Wednesday, September 12, 2012

Literary Analysis 9/13


The poem Common Ground by Judith Oritz Cofer explains how an individual is reflecting on one’s appearance after aging and relating her looks to those of one’s relatives. The author states, “These days, When I look into the mirror I see my grandmother’s stern lips […]”. The individual is looking in the mirror and noticing how some of one’s facial features resemble her grandmother. The author states, “flesh thins with age when up through your pores rises the stuff of your origin”. The individual is explaining how with age you begin to see your roots, your origin in the way you look. She is physically seeing where she came from and her relation to her family. The title Common Ground can resemble how all people of the same family have a “common ground” or root.
            The poem Mending Wall by Robert Frost tells of a wall that separates neighbors. People and objects come across the wall through its lifetime. Frost writes, “The work of hunters is another thing: I have come after them and made repair where they have left not one stone on a stone, but they would have the rabbit out of hiding”. Here the author is explaining how hunters at times will knock down a stone from the wall leaving space where rabbits that were hiding would be exposed. The wall is only needed in some places because, “He is all pine and I am all apple orchard”. An apple orchard and pine trees are blocking some of the house or property causing a wall, so a wall is not needed there. At the end of the poem the author says, “Good fences make good neighbors.” Which I feel brings the poem together explaining how even though the wall separates them they are positive towards each other and good neighbors.
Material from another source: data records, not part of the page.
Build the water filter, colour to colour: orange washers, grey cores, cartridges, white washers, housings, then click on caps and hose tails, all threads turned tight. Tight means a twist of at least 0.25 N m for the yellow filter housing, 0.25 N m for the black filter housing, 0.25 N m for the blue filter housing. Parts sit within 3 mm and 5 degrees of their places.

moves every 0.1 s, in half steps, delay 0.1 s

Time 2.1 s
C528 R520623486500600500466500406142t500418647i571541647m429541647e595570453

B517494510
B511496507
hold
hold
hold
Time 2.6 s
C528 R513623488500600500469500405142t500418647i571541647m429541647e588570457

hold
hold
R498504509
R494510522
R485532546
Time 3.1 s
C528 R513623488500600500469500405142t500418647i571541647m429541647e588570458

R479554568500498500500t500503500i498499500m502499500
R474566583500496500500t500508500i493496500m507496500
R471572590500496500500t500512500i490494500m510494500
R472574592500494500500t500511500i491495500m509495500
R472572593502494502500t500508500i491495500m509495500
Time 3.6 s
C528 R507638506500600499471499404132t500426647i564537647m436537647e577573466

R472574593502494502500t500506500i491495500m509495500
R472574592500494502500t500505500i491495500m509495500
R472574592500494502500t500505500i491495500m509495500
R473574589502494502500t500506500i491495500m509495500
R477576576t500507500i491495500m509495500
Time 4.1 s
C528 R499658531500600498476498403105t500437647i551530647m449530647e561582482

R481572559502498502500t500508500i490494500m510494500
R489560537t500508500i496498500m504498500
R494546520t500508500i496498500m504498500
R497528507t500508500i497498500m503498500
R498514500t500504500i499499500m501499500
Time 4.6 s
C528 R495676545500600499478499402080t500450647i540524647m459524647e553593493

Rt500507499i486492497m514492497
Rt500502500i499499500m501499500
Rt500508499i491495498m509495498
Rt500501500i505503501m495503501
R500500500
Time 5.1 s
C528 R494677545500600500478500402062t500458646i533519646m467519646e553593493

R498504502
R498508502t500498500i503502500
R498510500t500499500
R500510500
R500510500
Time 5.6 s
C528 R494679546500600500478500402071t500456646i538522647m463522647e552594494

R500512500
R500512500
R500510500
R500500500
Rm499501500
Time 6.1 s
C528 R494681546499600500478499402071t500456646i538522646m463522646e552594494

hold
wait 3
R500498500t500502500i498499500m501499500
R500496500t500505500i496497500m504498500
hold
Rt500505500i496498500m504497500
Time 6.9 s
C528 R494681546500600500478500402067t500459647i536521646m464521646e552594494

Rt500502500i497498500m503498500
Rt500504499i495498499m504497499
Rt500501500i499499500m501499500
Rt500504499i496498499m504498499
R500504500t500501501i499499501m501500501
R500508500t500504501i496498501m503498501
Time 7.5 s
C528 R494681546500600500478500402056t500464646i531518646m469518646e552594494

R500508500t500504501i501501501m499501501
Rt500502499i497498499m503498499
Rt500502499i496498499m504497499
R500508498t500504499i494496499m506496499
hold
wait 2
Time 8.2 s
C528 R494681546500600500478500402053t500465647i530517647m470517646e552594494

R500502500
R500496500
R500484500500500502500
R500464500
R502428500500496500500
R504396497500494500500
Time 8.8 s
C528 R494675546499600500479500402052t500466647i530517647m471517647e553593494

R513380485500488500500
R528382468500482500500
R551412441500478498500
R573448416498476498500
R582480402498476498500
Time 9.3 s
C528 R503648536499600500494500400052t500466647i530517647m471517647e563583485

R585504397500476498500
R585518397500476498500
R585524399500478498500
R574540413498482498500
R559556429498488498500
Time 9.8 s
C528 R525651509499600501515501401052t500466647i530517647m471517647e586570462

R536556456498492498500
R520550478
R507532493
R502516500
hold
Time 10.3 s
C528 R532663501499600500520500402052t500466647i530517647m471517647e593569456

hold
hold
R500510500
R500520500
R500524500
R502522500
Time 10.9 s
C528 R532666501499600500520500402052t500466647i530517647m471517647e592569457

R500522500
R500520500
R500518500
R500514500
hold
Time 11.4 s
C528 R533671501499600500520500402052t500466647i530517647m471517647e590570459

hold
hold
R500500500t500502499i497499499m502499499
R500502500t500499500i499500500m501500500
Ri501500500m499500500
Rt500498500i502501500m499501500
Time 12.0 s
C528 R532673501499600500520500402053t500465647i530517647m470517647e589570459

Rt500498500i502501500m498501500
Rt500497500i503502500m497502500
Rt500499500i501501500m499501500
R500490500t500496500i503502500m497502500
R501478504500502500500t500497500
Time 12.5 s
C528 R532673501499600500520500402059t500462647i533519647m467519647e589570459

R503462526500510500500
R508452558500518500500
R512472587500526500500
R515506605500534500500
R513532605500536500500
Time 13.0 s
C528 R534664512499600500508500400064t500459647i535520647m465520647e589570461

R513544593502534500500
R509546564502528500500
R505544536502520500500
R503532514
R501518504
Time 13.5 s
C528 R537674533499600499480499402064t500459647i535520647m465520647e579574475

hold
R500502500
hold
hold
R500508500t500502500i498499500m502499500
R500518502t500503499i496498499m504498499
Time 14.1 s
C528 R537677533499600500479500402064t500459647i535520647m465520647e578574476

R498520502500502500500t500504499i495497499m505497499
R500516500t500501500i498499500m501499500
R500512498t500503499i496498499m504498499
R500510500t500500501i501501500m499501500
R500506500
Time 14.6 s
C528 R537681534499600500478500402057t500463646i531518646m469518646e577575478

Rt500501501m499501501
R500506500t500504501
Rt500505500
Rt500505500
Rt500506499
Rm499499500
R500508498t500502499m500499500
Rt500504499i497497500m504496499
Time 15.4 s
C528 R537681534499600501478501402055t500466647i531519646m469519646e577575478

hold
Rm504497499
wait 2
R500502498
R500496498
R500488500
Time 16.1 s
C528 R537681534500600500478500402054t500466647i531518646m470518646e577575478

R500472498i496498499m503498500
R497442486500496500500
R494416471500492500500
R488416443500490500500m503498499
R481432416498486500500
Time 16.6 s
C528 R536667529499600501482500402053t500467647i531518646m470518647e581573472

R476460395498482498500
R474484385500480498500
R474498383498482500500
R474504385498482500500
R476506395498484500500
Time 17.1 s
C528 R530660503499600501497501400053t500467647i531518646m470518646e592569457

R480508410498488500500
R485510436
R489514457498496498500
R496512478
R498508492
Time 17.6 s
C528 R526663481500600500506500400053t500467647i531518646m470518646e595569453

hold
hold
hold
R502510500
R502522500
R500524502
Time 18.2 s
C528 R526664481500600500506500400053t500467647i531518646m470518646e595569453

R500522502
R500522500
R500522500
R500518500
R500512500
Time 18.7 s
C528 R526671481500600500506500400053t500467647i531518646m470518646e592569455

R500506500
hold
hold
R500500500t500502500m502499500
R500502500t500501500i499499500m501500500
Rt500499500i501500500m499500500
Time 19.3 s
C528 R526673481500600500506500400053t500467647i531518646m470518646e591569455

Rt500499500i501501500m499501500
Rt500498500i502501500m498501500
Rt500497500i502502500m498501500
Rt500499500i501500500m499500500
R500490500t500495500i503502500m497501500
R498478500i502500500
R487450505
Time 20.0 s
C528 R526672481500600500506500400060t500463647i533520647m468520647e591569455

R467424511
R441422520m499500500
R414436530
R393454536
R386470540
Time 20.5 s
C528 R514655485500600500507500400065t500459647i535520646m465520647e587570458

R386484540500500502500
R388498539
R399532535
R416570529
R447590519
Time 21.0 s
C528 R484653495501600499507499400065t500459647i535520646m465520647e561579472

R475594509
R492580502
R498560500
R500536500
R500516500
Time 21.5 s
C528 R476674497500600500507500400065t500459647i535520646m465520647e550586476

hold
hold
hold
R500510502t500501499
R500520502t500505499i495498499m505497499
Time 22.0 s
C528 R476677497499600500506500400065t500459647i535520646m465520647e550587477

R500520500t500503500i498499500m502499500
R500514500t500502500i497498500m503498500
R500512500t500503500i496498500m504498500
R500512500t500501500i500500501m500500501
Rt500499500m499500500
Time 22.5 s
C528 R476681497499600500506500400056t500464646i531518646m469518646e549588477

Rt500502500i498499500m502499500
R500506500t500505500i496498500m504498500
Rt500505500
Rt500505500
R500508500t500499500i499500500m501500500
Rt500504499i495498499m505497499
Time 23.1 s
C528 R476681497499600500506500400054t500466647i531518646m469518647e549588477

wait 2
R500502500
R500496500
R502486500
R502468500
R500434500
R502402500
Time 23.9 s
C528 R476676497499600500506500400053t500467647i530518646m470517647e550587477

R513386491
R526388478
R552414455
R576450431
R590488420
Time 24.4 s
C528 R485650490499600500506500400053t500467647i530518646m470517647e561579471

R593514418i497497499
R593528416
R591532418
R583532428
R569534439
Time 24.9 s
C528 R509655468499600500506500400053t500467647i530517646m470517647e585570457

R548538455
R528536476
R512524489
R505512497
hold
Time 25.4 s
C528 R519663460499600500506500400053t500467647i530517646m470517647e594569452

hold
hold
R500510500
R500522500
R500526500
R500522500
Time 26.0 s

            In the poem Slam, Dunk, & Hook by Yusef Komunyakaa basketball is discussed in depth using imagery and emotional experiences. Imagery is present when Komunyakaa states, “Off the rim. We’d corkscrew up and dunk balls that exploded […]”. Here I can picture an individual playing the sport, from their actions shooting the ball to when the ball went through the hoop. Emotion is present when the author says, “When Sonny Boy’s mama died he played nonstop all day, so hard our backboard splintered.” Here the sport is being connected to how a person copes with a loss. By playing basketball one can be playing the sport while also letting out their emotions. The poem ends stating, “On swivels of bone and faith, Through a lyric slipknot of joy, and we knew we were beautiful and dangerous.” The poem ends expressing how not only the talent but faith of the game brings the individual to see their beauty and dangerousness.
            The piece, The Service of Faith and the Promotion of Justice in American Jesuit Higher Education by Peter-Hans Kolvenbach from a conference tells of ways a Jesuit education can help others and become a positive lifestyle. He says, “Institutions of Jesuit higher education are called to serve faith and promote justice.” These institutions should promote justice and do good teachings for the sake of others. Technology also helps to solve problems such as feeding the hungry or sheltering the homeless, mentioned by Kolvenbach. He explains how students of higher education are involved in every sort of social action in the community. I feel Loyola University does just that. We help to make the campus, as well as the surrounding areas a better place. Through Community service the students can see the poor to learn reality. The author says that the university needs to act in harmony. Loyola becomes one community by being connected to the people on and off campus through events or service. The article helped to understand the Jesuit mission and how faculty and students help to achieve great accomplishments through a Jesuit education.